Mengapa saat ini banyak anak, remaja, dan bahkan orang dewasa yang mudah tersulut emosi, mudah melakukan perundungan (bullying), melakukan tindakan kekerasan, mudah menganiaya orang lain, bahkan sampai tega menghilangkan nyawa orang lain? Disamping ada masalah dengan latar belakang dan pribadinya sendiri, bisa saja karena lingkungan tempatnya belajar (rumah, sekolah, dan lingkungan masyarakat) tidak memunculkan pendidikan yang berbasis welas asih. Ditambah dampak negatif dari media sosial yang akrab di gawai mereka. Masalah ini menjadi hal yang kompleks dan solusinya harus melibatkan berbagai pihak terkait. Tidak hanya mengandalkan salah satu pihak saja.
Data-data dari lembaga terkait dan berita viral yang muncul di media terkait tindakan bullying dan tindakan kekerasan sungguh sangat mengerikan sekaligus membuat kita merinding dan prihatin. Kadang kita bertanya dalam hati, kok bisa ya anak yang masih di bawah umur melakukan tindakan kekerasan dan merudapaksa korban hingga meninggal? Sudah separah itukah kondisi moralitas bangsa? Sudah separah itukah dampak gawai dan media sosial dalam “mencuci otak” generasi muda? Apakah hal ini menjadi ciri kegagalan pendidikan? Lalu, bagaimana pendidikan yang di satu sisi menjadi “tertuduh” atas terjadinya krisis karakter bisa memberikan solusi atas masalah tersebut?
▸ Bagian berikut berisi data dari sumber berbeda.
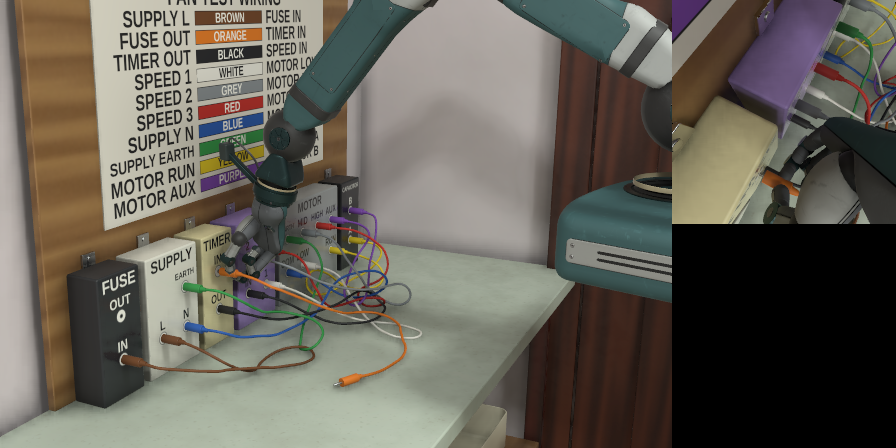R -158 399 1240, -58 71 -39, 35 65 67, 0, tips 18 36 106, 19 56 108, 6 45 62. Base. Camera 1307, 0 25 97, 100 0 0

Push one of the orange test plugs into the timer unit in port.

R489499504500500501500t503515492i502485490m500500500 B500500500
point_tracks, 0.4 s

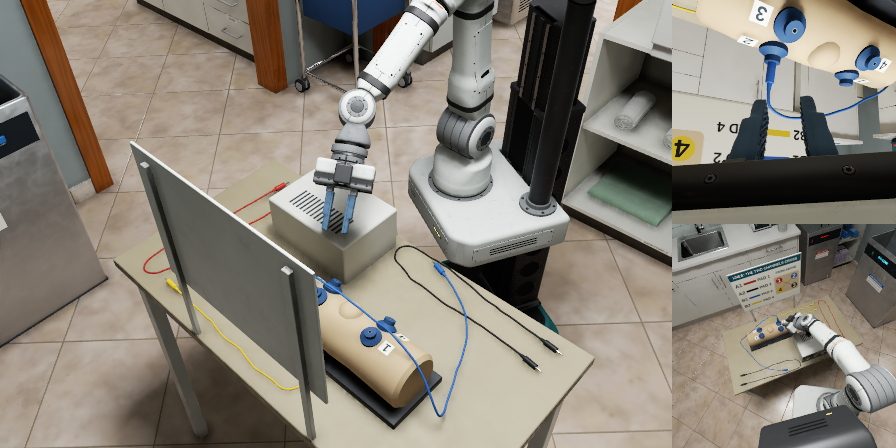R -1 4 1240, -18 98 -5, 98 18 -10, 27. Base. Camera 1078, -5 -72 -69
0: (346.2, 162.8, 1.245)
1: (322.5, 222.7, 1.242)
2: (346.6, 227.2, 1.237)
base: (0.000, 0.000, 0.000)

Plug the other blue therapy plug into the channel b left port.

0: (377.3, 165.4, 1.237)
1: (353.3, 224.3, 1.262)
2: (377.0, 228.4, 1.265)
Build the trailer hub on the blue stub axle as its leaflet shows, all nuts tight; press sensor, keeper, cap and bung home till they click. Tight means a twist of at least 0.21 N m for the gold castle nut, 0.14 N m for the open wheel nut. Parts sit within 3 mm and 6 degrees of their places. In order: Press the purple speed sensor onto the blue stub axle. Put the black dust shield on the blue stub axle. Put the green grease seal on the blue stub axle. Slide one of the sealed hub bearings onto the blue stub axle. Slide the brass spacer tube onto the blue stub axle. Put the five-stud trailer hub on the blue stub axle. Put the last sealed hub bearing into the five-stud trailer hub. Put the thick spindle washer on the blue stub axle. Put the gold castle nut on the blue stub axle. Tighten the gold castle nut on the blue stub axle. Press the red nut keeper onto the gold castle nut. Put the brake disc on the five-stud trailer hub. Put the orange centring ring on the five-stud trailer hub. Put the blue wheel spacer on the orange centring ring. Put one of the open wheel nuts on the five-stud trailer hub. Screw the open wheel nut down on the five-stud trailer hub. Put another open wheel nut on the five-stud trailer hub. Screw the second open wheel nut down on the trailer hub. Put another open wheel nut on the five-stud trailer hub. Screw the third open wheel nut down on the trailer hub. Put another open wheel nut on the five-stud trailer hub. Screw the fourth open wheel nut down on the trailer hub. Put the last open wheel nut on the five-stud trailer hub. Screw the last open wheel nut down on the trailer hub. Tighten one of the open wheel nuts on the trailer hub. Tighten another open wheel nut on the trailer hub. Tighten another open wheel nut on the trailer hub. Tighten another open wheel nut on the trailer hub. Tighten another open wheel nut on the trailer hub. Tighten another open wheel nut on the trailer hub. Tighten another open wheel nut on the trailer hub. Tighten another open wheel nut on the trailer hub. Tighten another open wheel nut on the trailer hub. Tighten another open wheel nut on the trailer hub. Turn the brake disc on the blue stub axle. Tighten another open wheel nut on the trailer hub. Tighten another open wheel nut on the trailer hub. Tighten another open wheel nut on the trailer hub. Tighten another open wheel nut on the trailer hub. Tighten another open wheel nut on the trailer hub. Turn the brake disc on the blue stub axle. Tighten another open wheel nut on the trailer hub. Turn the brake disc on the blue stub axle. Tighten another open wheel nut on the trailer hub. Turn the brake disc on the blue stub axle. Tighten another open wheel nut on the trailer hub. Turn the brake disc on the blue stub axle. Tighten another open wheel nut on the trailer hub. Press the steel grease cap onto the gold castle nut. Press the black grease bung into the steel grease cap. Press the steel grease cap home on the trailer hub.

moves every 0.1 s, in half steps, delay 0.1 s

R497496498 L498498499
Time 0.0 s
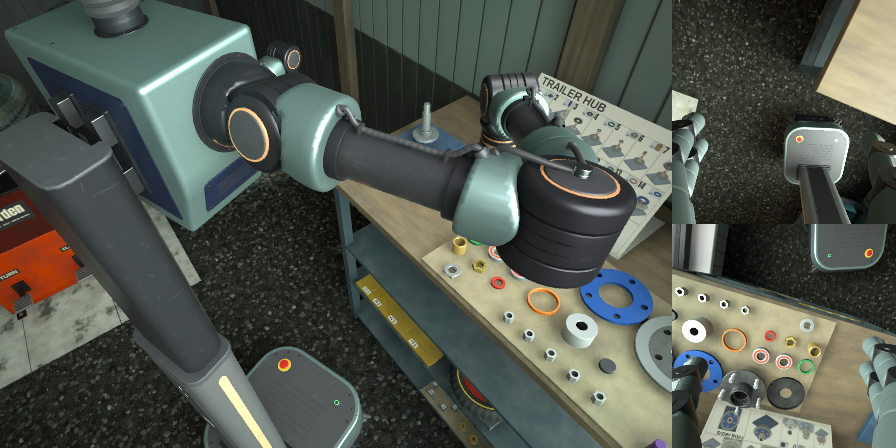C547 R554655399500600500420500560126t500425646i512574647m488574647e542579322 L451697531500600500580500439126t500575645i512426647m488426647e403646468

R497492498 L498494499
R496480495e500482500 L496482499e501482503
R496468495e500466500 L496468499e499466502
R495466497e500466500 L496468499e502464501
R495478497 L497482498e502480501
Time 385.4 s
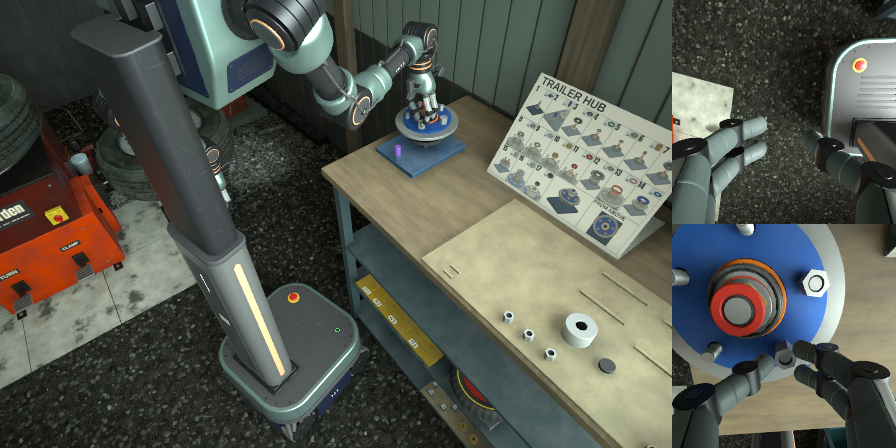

Pendidikan berdasarkan welas asih menjadi sebuah ikhtiar bersama untuk mewujudkan generasi muda yang disamping cerdas secara intelektual, terampil, juga beradab dan berakhlak mulia. Tantangan Gen-Z dan Gen Alpha saat ini sangat kompleks. Disamping
maraknya dampak negatif dari teknologi di era digital, banyak juga anak muda yang lebih suka atau lebih memilih ”dibimbing” dan ”diasuh” oleh gawai dibandingkan oleh orang tua dan guru. Mereka juga kebingungan mendapatkan figur yang bisa menjadi teladan bagi mereka. Di sinilah orang tua, guru, pemimpin, dan para tokoh diharapkan bisa menjadi agen-agen untuk menjadi (contoh) role model pendidikan berbasis welas asih tersebut sehingga anak didik bisa menjadi manusia yang berperikemanusiaan.